Remember, MIDI_UpDown.vi is simply a demonstration of a top-level VI constructed from the subVIs that you will make. Once you have constructed your library of subVIs, you will be able to use them in a wide array of projects; here are some ideas:

These are just a few ideas – be creative! Remember to take advantage of your ability to control the sound type, note-on velocity, pitch bend, etc.

Click the image below to take a quick tour of the top-level block diagram of MIDI_UpDown.vi. The role of each subVI will be discussed in some detail, and you will have a better idea of the design requirements for each of the subVIs you will create.

Figure 1: [video] Tour of the top-level block diagram of MIDI_UpDown.vi

You will create six subVIs in this part of the project. Develop them in the exact order presented! Also, make sure you test and debug each subVI before moving on to the next. Many of the concepts and techniques you learn at the beginning carry forward to the more sophisticated subVIs you develop toward the end.

The requirements for the subVIs are detailed in the following sections. Input Requirements specify the name of the front panel control, its data type, and default value, if needed). Output Requirements are similar, but refer to the front panel indicators. Behavior Requirements describe in broad terms the nature of the block diagram you need to design and build.

An interactive front panel is provided for each of the subVIs as an aid to your development and testing. By running the subVI with test values, you can better understand the behavioral requirements. Also, you can compare your finished result with the “gold standard,” so to speak.

Screencast videos offer coding tips relevant to each subVI. The videos assume that you are developing the modules in the order presented.

All right, time to get to work!

midi_PutBytes.vi accepts a string and writes it to a file. If the file already exists, the user should be prompted before overwriting the file.

Coding Tips

Watch the screencast video to learn how to use the built-in subVIs Open/Create/Replace File, Write to Binary File, and Close File. Refer to the module Creating a subVI in LabVIEW to learn how to create a subVI.

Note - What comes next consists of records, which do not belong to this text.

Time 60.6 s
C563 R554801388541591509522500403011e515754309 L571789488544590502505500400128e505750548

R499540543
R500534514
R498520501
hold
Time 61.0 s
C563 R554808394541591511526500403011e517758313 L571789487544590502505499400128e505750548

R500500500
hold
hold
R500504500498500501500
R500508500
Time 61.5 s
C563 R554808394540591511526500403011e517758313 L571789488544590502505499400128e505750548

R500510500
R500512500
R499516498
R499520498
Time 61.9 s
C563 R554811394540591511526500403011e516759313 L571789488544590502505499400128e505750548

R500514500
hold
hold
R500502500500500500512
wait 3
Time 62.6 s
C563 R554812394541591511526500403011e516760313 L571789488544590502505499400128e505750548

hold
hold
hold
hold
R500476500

Figure 2: [video] Learn how to write a string to a binary file

Once all of the track strings have been created, midi_AttachHeader.vi will attach a header chunk to the beginning of the string to make a complete string prior to writing to a file. The header chunk requires the MIDI file type, number of tracks, and division (ticks per quarter note).

Coding Tips

Watch the screencast video to learn how to use the Concatenate Strings node to join substrings together into a single string. You will also learn how use the nodes To Variant and Variant to Flattened String to convert a numerical value into its representation as a sequence of bytes in a string.

Figure 3: [video] Learn how to concatenate strings and convert numerical values to a sequence of bytes

Once all of the delta-time/event pairs have been assembled into a string, midi_FinishTrack.vi will attach a track chunk header to the beginning of the string and append an end-of-track meta-event at the end of the string. The resulting string will represent a complete track chunk.

Coding Tips

Watch the screencast video to learn how to use the nodes String Length and To Unsigned Long Integer to determine the number of bytes in the track.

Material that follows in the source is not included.